You know how important it is to take lessons from a good teacher whose teaching you understand and who understands you. You know that you should warm-up your muscles before exerting them, and you know how important it is to take care of yourself using proper physical technique to avoid injury. And I hope you know that you should keep yourself well hydrated.

Outfitting Yourself for Safety and Comfort
The single most important factor that can make or break your first few days on the board is...PADDING. I am an advocate of protecting my precious human machine. You probably are too. That’s why you dance Oriental instead of ballet. OK, back to those knee pads. If you dance Tribal Style, you may already know how great knee pads are. In snowboarding, there are two main ways to fall, frontward, and backward, which makes protecting yourself relatively easy. The knees are your first point of contact with the snow, and contact can happen slowly and gently, as you stop to rest. Or it can happen unexpectedly and hard. You’ll see. That is why you MUST protect your knees. I wear Roller Blade TM pads that are soft and cushiony on the inside and have a hard plastic shell on the outside. Pads give the added benefit of keeping your knee joint warm and pliable. Wear the pads under your waterproof snowpants.

I recommend padding on the butt and tailbone as well, for those backside falls. Skateboard impact shorts are great. Specialized snowboard padding is starting to show up. If you can’t borrow padding and aren’t ready to buy, even bubble wrap stuffed down the back of your snowboard pants will be a big help.

A helmet is an excellent idea, but you might be able to get away without one for the first few lessons, since you won’t be going fast yet (hopefully!). When you start going faster or learning tricks, a helmet is a must. Once you’ve gained confidence and speed snowboarding, those occasional backward falls can happen in a split second, completely without warning. My helmet has paid for itself a couple of times over each season in preventing head injury or bumps.

A Camelback TM -type water backpack is an excellent accessory. I can easily drink two liters in a few hours of snowboarding. And believe me, you won’t want to stop to go into the lodge for water. You’ll be having too much fun on the slope! If you’re carrying a backpack, throw in an energy bar that won’t freeze and your neck gaiter too.

Getting Started
The way to get started right is with lessons. Kids with attitude may want to figure it out for themselves, but you are used to being shown the right way to do things. It saves time and frustration and will get you up and going much faster.
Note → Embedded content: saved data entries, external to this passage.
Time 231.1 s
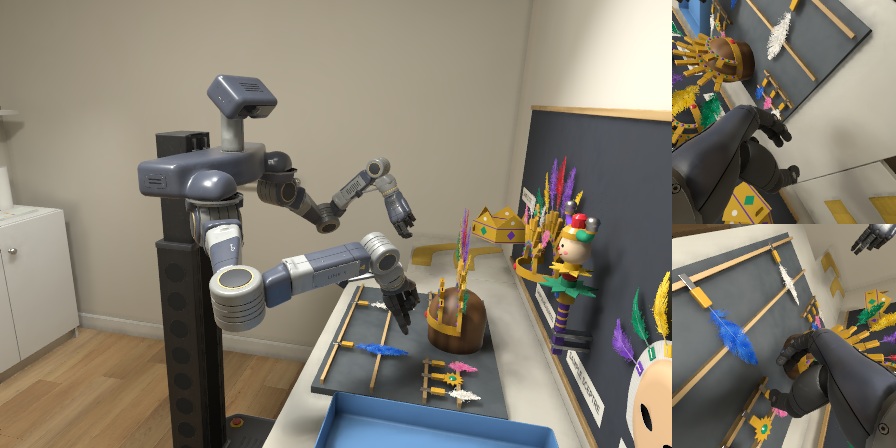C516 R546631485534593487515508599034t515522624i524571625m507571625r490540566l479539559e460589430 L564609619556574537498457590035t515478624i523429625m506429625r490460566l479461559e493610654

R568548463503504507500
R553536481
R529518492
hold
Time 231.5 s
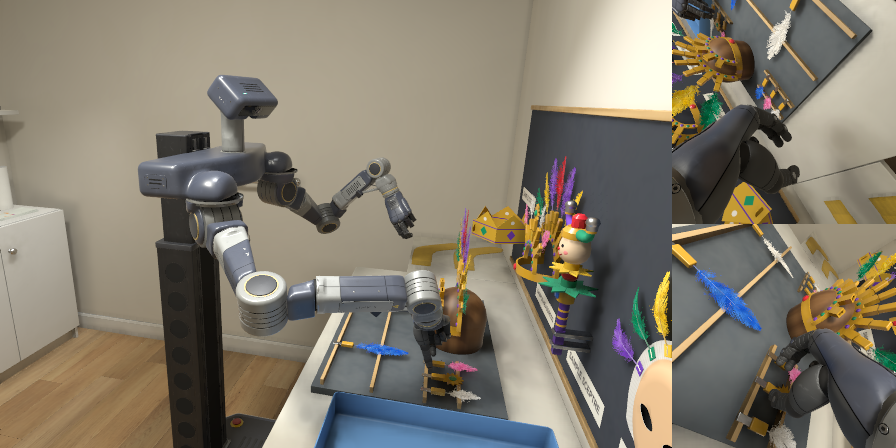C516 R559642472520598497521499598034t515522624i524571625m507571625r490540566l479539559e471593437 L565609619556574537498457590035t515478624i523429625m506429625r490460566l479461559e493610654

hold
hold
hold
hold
The basic skills you learn in the first few lessons are important skills that you will use even as you become a good snowboarder. In your first lesson you may learn the valuable snowboarding technique known as the “Falling Leaf” pattern. This is a way of going down a hill slowly, toes and nose facing downhill, snowboard front edge facing down the hill, and using the back edge of the board as a giant brake. It is called the Falling Leaf because you will slide to the left and slightly downhill, then switch to the right, across and downhill, like a leaf falling from a tree. Despite its gentle poetic name, this maneuver can be a lifesaver later in your snowboard career if you accidentally end up on a trail that is uncomfortably steep or icy.
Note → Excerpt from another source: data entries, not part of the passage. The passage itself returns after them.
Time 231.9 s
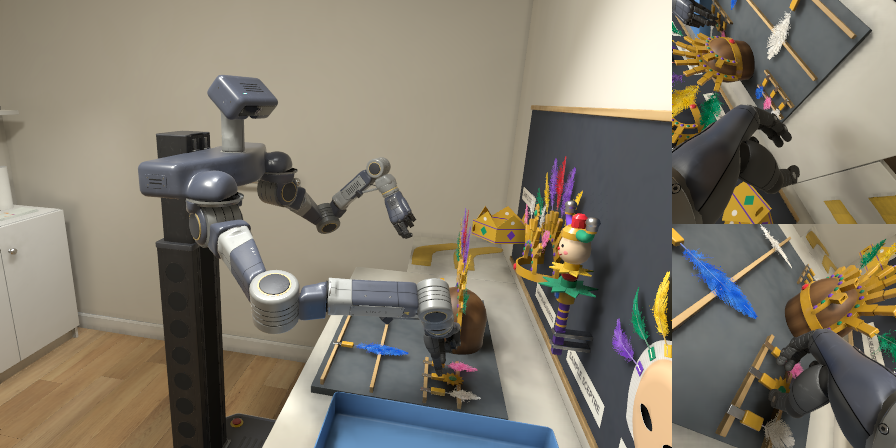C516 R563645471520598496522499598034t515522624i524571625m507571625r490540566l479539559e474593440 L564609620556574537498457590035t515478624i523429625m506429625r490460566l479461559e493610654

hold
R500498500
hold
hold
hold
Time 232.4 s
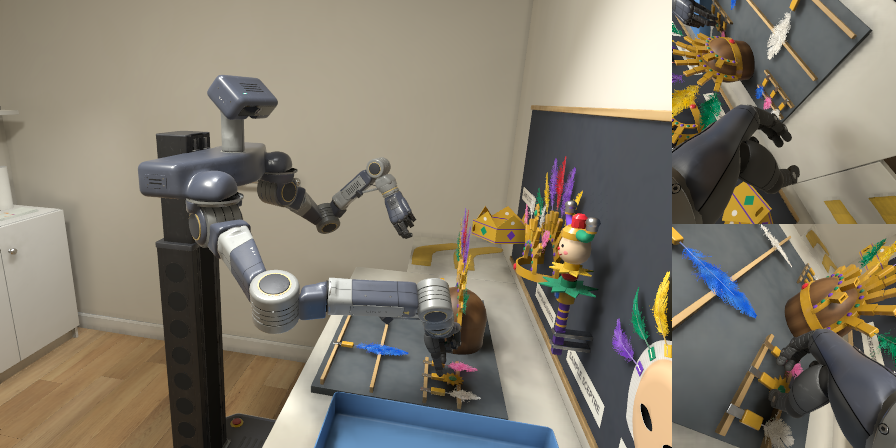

If you can, take a few private or semi-private lessons. You also know the value of personal attention when learning something new! Or go to the mountain on a weekday when there’s a good chance your group class will be small. Intensive workshops offered at mountains are another good way to learn, just as in belly dancing.

Practice your snowboard skills. Continue to learn new ones. Take lessons occasionally as you progress to avoid getting into bad habits. Breathe the sparkling mountain air, and enjoy! And remember, when the snow season (sadly) slips away, you have your old friend, belly dancing to embrace again!